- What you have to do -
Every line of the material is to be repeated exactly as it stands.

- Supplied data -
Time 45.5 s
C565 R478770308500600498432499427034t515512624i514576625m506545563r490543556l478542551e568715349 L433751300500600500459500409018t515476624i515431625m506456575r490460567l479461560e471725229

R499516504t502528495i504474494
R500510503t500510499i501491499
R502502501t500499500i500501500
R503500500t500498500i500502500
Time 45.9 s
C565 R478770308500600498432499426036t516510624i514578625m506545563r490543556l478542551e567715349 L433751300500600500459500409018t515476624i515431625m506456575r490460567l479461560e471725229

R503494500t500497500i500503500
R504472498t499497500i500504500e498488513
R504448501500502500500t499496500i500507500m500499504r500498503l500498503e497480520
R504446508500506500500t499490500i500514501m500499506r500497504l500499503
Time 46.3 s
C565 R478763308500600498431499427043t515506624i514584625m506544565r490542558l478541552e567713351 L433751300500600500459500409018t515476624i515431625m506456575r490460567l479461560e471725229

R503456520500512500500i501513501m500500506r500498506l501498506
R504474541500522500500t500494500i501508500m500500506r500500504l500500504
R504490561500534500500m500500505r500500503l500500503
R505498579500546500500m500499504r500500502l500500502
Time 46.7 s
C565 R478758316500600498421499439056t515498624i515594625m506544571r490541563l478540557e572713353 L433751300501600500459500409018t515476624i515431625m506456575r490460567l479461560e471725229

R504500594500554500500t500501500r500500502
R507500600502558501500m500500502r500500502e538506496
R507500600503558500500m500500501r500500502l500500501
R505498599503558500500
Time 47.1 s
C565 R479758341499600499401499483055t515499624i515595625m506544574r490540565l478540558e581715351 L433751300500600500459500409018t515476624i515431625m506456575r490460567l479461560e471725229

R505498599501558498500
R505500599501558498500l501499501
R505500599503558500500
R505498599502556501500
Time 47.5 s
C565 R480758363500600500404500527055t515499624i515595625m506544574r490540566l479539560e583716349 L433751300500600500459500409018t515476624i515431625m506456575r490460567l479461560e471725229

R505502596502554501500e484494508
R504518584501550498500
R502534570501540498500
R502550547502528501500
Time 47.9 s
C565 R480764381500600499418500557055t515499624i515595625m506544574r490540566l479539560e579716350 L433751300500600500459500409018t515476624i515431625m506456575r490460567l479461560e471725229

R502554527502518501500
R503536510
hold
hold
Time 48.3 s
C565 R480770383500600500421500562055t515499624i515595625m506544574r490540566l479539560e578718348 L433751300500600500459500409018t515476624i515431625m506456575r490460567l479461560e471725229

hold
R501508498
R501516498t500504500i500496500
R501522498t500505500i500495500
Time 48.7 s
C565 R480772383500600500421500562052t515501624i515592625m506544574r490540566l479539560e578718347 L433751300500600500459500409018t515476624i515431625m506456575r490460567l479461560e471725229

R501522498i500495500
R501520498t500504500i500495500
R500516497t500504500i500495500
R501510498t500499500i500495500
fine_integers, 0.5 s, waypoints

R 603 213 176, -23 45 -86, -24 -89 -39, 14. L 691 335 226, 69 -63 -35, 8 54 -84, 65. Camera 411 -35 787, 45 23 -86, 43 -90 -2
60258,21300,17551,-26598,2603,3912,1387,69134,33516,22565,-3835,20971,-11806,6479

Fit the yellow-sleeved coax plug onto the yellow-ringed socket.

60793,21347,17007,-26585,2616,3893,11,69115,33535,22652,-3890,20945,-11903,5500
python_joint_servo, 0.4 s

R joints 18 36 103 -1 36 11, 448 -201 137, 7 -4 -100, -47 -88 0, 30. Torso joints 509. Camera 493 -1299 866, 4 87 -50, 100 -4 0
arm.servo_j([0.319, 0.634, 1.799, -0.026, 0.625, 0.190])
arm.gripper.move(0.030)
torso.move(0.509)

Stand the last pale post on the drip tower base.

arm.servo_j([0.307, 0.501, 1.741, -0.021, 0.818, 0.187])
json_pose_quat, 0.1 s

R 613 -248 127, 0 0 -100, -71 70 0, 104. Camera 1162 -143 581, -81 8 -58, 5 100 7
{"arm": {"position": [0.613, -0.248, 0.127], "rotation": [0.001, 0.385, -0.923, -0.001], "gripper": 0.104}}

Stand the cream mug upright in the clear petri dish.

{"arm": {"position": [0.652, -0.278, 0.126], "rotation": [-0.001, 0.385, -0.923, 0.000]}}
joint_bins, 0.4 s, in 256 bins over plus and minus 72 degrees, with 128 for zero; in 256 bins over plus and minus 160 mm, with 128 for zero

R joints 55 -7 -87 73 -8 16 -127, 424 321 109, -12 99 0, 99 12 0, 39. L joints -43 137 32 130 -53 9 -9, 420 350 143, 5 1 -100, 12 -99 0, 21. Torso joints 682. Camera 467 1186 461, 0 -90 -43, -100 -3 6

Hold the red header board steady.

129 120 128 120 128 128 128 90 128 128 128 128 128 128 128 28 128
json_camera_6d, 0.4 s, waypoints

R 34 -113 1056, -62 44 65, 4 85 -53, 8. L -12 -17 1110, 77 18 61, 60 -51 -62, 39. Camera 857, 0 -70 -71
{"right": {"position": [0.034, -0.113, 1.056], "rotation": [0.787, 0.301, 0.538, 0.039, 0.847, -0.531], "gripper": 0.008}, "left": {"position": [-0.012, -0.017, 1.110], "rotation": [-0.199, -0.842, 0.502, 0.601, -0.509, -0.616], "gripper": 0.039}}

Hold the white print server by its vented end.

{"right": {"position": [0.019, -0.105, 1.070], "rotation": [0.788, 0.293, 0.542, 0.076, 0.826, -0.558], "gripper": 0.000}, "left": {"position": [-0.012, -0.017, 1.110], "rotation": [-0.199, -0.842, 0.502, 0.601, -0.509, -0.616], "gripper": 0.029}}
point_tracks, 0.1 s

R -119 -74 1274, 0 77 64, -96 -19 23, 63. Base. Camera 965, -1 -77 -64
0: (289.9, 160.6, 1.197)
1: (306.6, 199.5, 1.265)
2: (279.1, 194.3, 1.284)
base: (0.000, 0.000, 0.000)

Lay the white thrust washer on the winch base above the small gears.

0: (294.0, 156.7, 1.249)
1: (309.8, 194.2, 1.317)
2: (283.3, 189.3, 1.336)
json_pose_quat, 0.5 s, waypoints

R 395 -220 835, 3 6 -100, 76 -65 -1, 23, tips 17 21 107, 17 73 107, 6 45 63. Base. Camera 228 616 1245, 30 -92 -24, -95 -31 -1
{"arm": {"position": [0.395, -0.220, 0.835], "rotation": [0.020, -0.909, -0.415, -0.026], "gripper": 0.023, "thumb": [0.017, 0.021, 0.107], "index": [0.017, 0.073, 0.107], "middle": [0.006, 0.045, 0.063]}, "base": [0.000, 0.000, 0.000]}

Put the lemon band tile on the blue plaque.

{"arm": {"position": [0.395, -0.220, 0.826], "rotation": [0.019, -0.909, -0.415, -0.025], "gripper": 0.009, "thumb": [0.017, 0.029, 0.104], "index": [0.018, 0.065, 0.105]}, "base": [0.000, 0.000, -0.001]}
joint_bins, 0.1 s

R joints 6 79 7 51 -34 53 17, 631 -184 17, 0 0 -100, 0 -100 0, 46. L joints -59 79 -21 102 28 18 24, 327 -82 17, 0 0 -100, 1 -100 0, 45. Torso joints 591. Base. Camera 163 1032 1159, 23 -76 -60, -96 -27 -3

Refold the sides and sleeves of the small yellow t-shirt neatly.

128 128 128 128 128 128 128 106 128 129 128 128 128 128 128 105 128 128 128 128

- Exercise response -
Time 45.5 s
C565 R478770308500600498432499427034t515512624i514576625m506545563r490543556l478542551e568715349 L433751300500600500459500409018t515476624i515431625m506456575r490460567l479461560e471725229

R499516504t502528495i504474494
R500510503t500510499i501491499
R502502501t500499500i500501500
R503500500t500498500i500502500
Time 45.9 s
C565 R478770308500600498432499426036t516510624i514578625m506545563r490543556l478542551e567715349 L433751300500600500459500409018t515476624i515431625m506456575r490460567l479461560e471725229

R503494500t500497500i500503500
R504472498t499497500i500504500e498488513
R504448501500502500500t499496500i500507500m500499504r500498503l500498503e497480520
R504446508500506500500t499490500i500514501m500499506r500497504l500499503
Time 46.3 s
C565 R478763308500600498431499427043t515506624i514584625m506544565r490542558l478541552e567713351 L433751300500600500459500409018t515476624i515431625m506456575r490460567l479461560e471725229

R503456520500512500500i501513501m500500506r500498506l501498506
R504474541500522500500t500494500i501508500m500500506r500500504l500500504
R504490561500534500500m500500505r500500503l500500503
R505498579500546500500m500499504r500500502l500500502
Time 46.7 s
C565 R478758316500600498421499439056t515498624i515594625m506544571r490541563l478540557e572713353 L433751300501600500459500409018t515476624i515431625m506456575r490460567l479461560e471725229

R504500594500554500500t500501500r500500502
R507500600502558501500m500500502r500500502e538506496
R507500600503558500500m500500501r500500502l500500501
R505498599503558500500
Time 47.1 s
C565 R479758341499600499401499483055t515499624i515595625m506544574r490540565l478540558e581715351 L433751300500600500459500409018t515476624i515431625m506456575r490460567l479461560e471725229

R505498599501558498500
R505500599501558498500l501499501
R505500599503558500500
R505498599502556501500
Time 47.5 s
C565 R480758363500600500404500527055t515499624i515595625m506544574r490540566l479539560e583716349 L433751300500600500459500409018t515476624i515431625m506456575r490460567l479461560e471725229

R505502596502554501500e484494508
R504518584501550498500
R502534570501540498500
R502550547502528501500
Time 47.9 s
C565 R480764381500600499418500557055t515499624i515595625m506544574r490540566l479539560e579716350 L433751300500600500459500409018t515476624i515431625m506456575r490460567l479461560e471725229

R502554527502518501500
R503536510
hold
hold
Time 48.3 s
C565 R480770383500600500421500562055t515499624i515595625m506544574r490540566l479539560e578718348 L433751300500600500459500409018t515476624i515431625m506456575r490460567l479461560e471725229

hold
R501508498
R501516498t500504500i500496500
R501522498t500505500i500495500
Time 48.7 s
C565 R480772383500600500421500562052t515501624i515592625m506544574r490540566l479539560e578718347 L433751300500600500459500409018t515476624i515431625m506456575r490460567l479461560e471725229

R501522498i500495500
R501520498t500504500i500495500
R500516497t500504500i500495500
R501510498t500499500i500495500
fine_integers, 0.5 s, waypoints

R 603 213 176, -23 45 -86, -24 -89 -39, 14. L 691 335 226, 69 -63 -35, 8 54 -84, 65. Camera 411 -35 787, 45 23 -86, 43 -90 -2
60258,21300,17551,-26598,2603,3912,1387,69134,33516,22565,-3835,20971,-11806,6479

Fit the yellow-sleeved coax plug onto the yellow-ringed socket.

60793,21347,17007,-26585,2616,3893,11,69115,33535,22652,-3890,20945,-11903,5500
python_joint_servo, 0.4 s

R joints 18 36 103 -1 36 11, 448 -201 137, 7 -4 -100, -47 -88 0, 30. Torso joints 509. Camera 493 -1299 866, 4 87 -50, 100 -4 0
arm.servo_j([0.319, 0.634, 1.799, -0.026, 0.625, 0.190])
arm.gripper.move(0.030)
torso.move(0.509)

Stand the last pale post on the drip tower base.

arm.servo_j([0.307, 0.501, 1.741, -0.021, 0.818, 0.187])
json_pose_quat, 0.1 s

R 613 -248 127, 0 0 -100, -71 70 0, 104. Camera 1162 -143 581, -81 8 -58, 5 100 7
{"arm": {"position": [0.613, -0.248, 0.127], "rotation": [0.001, 0.385, -0.923, -0.001], "gripper": 0.104}}

Stand the cream mug upright in the clear petri dish.

{"arm": {"position": [0.652, -0.278, 0.126], "rotation": [-0.001, 0.385, -0.923, 0.000]}}
joint_bins, 0.4 s, in 256 bins over plus and minus 72 degrees, with 128 for zero; in 256 bins over plus and minus 160 mm, with 128 for zero

R joints 55 -7 -87 73 -8 16 -127, 424 321 109, -12 99 0, 99 12 0, 39. L joints -43 137 32 130 -53 9 -9, 420 350 143, 5 1 -100, 12 -99 0, 21. Torso joints 682. Camera 467 1186 461, 0 -90 -43, -100 -3 6

Hold the red header board steady.

129 120 128 120 128 128 128 90 128 128 128 128 128 128 128 28 128
json_camera_6d, 0.4 s, waypoints

R 34 -113 1056, -62 44 65, 4 85 -53, 8. L -12 -17 1110, 77 18 61, 60 -51 -62, 39. Camera 857, 0 -70 -71
{"right": {"position": [0.034, -0.113, 1.056], "rotation": [0.787, 0.301, 0.538, 0.039, 0.847, -0.531], "gripper": 0.008}, "left": {"position": [-0.012, -0.017, 1.110], "rotation": [-0.199, -0.842, 0.502, 0.601, -0.509, -0.616], "gripper": 0.039}}

Hold the white print server by its vented end.

{"right": {"position": [0.019, -0.105, 1.070], "rotation": [0.788, 0.293, 0.542, 0.076, 0.826, -0.558], "gripper": 0.000}, "left": {"position": [-0.012, -0.017, 1.110], "rotation": [-0.199, -0.842, 0.502, 0.601, -0.509, -0.616], "gripper": 0.029}}
point_tracks, 0.1 s

R -119 -74 1274, 0 77 64, -96 -19 23, 63. Base. Camera 965, -1 -77 -64
0: (289.9, 160.6, 1.197)
1: (306.6, 199.5, 1.265)
2: (279.1, 194.3, 1.284)
base: (0.000, 0.000, 0.000)

Lay the white thrust washer on the winch base above the small gears.

0: (294.0, 156.7, 1.249)
1: (309.8, 194.2, 1.317)
2: (283.3, 189.3, 1.336)
json_pose_quat, 0.5 s, waypoints

R 395 -220 835, 3 6 -100, 76 -65 -1, 23, tips 17 21 107, 17 73 107, 6 45 63. Base. Camera 228 616 1245, 30 -92 -24, -95 -31 -1
{"arm": {"position": [0.395, -0.220, 0.835], "rotation": [0.020, -0.909, -0.415, -0.026], "gripper": 0.023, "thumb": [0.017, 0.021, 0.107], "index": [0.017, 0.073, 0.107], "middle": [0.006, 0.045, 0.063]}, "base": [0.000, 0.000, 0.000]}

Put the lemon band tile on the blue plaque.

{"arm": {"position": [0.395, -0.220, 0.826], "rotation": [0.019, -0.909, -0.415, -0.025], "gripper": 0.009, "thumb": [0.017, 0.029, 0.104], "index": [0.018, 0.065, 0.105]}, "base": [0.000, 0.000, -0.001]}
joint_bins, 0.1 s

R joints 6 79 7 51 -34 53 17, 631 -184 17, 0 0 -100, 0 -100 0, 46. L joints -59 79 -21 102 28 18 24, 327 -82 17, 0 0 -100, 1 -100 0, 45. Torso joints 591. Base. Camera 163 1032 1159, 23 -76 -60, -96 -27 -3

Refold the sides and sleeves of the small yellow t-shirt neatly.

128 128 128 128 128 128 128 106 128 129 128 128 128 128 128 105 128 128 128 128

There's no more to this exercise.